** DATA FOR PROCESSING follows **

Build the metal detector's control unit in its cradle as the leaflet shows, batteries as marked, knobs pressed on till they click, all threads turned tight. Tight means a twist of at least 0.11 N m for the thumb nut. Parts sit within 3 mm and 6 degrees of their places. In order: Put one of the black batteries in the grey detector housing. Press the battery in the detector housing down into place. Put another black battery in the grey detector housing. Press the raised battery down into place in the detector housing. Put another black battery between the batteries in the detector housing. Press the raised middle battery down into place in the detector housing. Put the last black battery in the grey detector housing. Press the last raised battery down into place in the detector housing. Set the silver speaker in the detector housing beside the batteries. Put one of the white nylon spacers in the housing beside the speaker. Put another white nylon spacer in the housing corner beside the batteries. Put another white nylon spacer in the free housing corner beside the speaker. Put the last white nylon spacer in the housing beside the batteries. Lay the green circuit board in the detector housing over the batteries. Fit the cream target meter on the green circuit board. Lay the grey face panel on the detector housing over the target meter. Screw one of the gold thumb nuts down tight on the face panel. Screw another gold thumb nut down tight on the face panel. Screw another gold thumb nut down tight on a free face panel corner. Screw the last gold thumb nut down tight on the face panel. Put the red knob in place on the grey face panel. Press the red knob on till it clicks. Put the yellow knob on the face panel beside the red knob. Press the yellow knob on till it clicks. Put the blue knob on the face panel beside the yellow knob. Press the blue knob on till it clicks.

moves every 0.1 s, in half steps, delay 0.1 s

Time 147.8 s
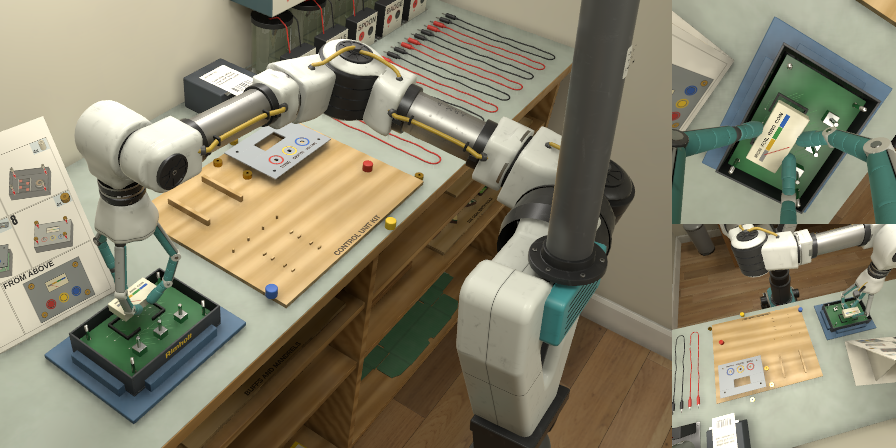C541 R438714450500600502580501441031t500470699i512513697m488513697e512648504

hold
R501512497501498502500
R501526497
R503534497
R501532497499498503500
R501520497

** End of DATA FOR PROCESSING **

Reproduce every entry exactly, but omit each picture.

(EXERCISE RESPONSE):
Build the metal detector's control unit in its cradle as the leaflet shows, batteries as marked, knobs pressed on till they click, all threads turned tight. Tight means a twist of at least 0.11 N m for the thumb nut. Parts sit within 3 mm and 6 degrees of their places. In order: Put one of the black batteries in the grey detector housing. Press the battery in the detector housing down into place. Put another black battery in the grey detector housing. Press the raised battery down into place in the detector housing. Put another black battery between the batteries in the detector housing. Press the raised middle battery down into place in the detector housing. Put the last black battery in the grey detector housing. Press the last raised battery down into place in the detector housing. Set the silver speaker in the detector housing beside the batteries. Put one of the white nylon spacers in the housing beside the speaker. Put another white nylon spacer in the housing corner beside the batteries. Put another white nylon spacer in the free housing corner beside the speaker. Put the last white nylon spacer in the housing beside the batteries. Lay the green circuit board in the detector housing over the batteries. Fit the cream target meter on the green circuit board. Lay the grey face panel on the detector housing over the target meter. Screw one of the gold thumb nuts down tight on the face panel. Screw another gold thumb nut down tight on the face panel. Screw another gold thumb nut down tight on a free face panel corner. Screw the last gold thumb nut down tight on the face panel. Put the red knob in place on the grey face panel. Press the red knob on till it clicks. Put the yellow knob on the face panel beside the red knob. Press the yellow knob on till it clicks. Put the blue knob on the face panel beside the yellow knob. Press the blue knob on till it clicks.

moves every 0.1 s, in half steps, delay 0.1 s

Time 147.8 s
C541 R438714450500600502580501441031t500470699i512513697m488513697e512648504

hold
R501512497501498502500
R501526497
R503534497
R501532497499498503500
R501520497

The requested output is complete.